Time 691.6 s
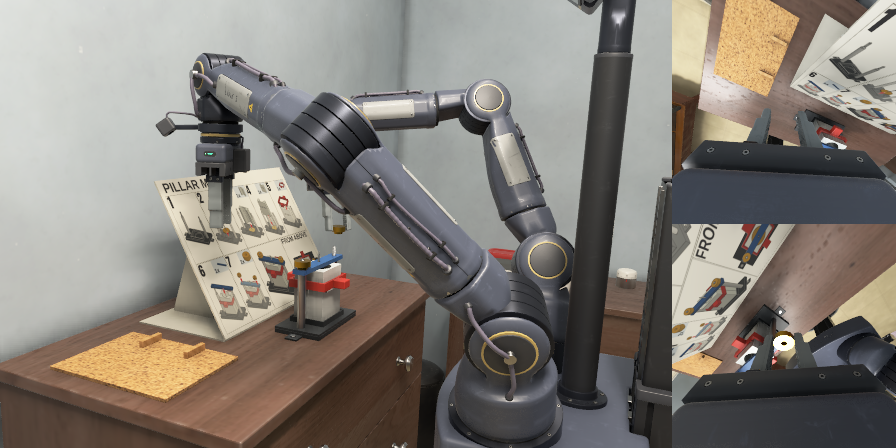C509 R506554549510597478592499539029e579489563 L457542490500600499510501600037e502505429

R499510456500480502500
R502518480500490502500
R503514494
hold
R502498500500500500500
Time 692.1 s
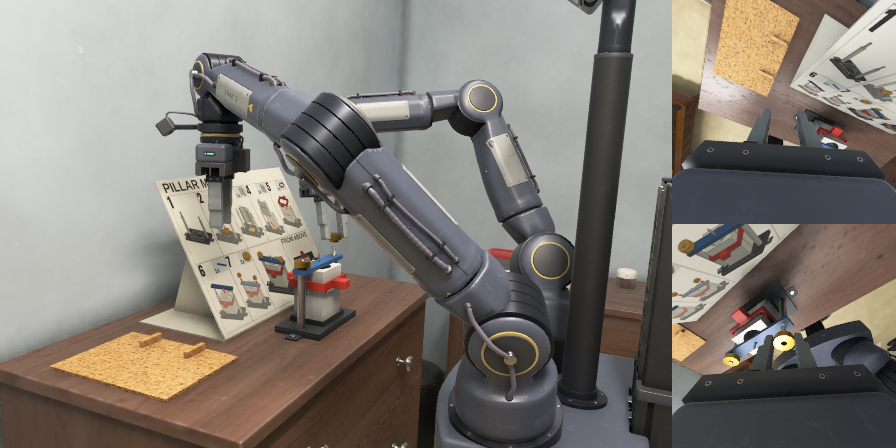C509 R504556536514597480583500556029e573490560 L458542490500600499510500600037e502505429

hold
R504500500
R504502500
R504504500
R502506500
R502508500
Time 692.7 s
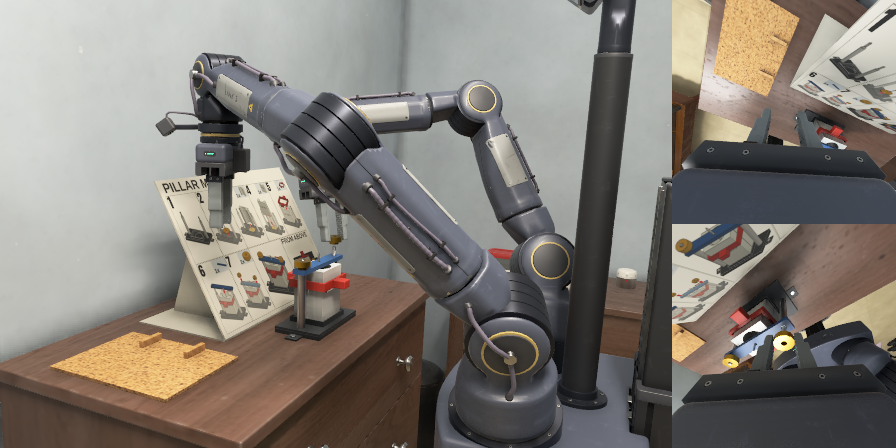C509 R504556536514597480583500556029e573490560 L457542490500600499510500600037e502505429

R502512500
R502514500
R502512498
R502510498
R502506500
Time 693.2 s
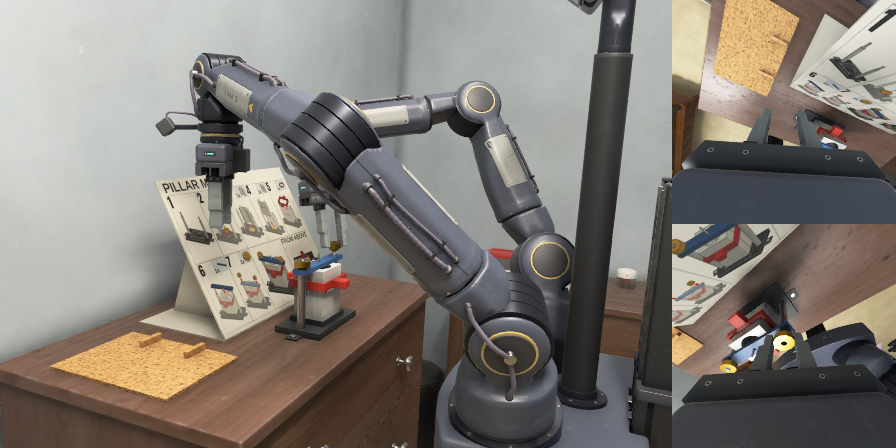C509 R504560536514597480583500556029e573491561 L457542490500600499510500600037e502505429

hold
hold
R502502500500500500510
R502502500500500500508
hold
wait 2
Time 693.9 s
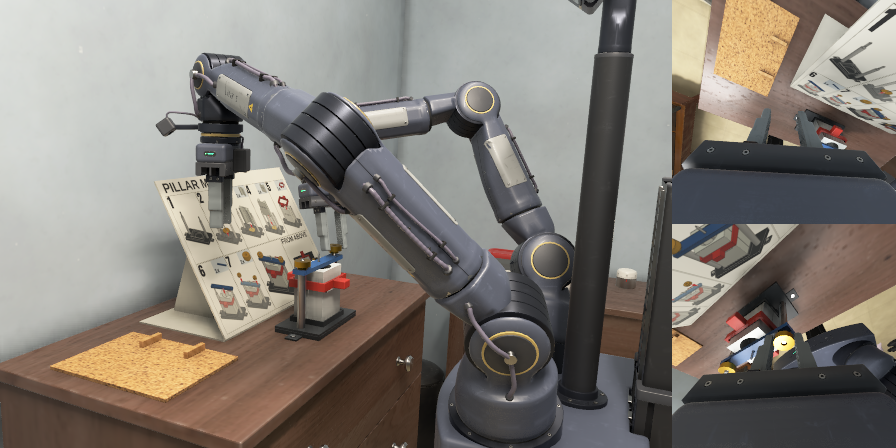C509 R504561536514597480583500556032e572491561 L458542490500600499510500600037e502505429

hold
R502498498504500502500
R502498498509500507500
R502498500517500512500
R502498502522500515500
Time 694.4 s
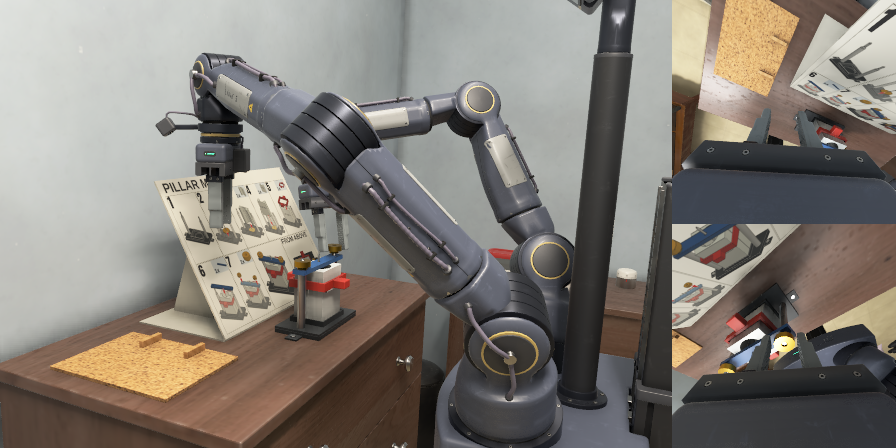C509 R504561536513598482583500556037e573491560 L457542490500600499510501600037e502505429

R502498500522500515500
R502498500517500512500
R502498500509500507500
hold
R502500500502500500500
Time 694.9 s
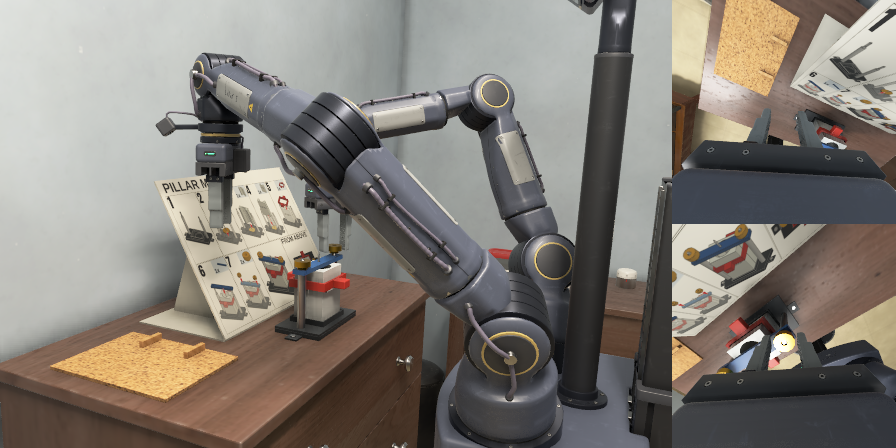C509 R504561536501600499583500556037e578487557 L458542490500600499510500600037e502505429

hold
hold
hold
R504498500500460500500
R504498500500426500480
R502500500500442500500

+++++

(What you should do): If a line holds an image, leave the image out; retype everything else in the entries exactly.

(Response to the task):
Time 691.6 s
C509 R506554549510597478592499539029e579489563 L457542490500600499510501600037e502505429

R499510456500480502500
R502518480500490502500
R503514494
hold
R502498500500500500500
Time 692.1 s
C509 R504556536514597480583500556029e573490560 L458542490500600499510500600037e502505429

hold
R504500500
R504502500
R504504500
R502506500
R502508500
Time 692.7 s
C509 R504556536514597480583500556029e573490560 L457542490500600499510500600037e502505429

R502512500
R502514500
R502512498
R502510498
R502506500
Time 693.2 s
C509 R504560536514597480583500556029e573491561 L457542490500600499510500600037e502505429

hold
hold
R502502500500500500510
R502502500500500500508
hold
wait 2
Time 693.9 s
C509 R504561536514597480583500556032e572491561 L458542490500600499510500600037e502505429

hold
R502498498504500502500
R502498498509500507500
R502498500517500512500
R502498502522500515500
Time 694.4 s
C509 R504561536513598482583500556037e573491560 L457542490500600499510501600037e502505429

R502498500522500515500
R502498500517500512500
R502498500509500507500
hold
R502500500502500500500
Time 694.9 s
C509 R504561536501600499583500556037e578487557 L458542490500600499510500600037e502505429

hold
hold
hold
R504498500500460500500
R504498500500426500480
R502500500500442500500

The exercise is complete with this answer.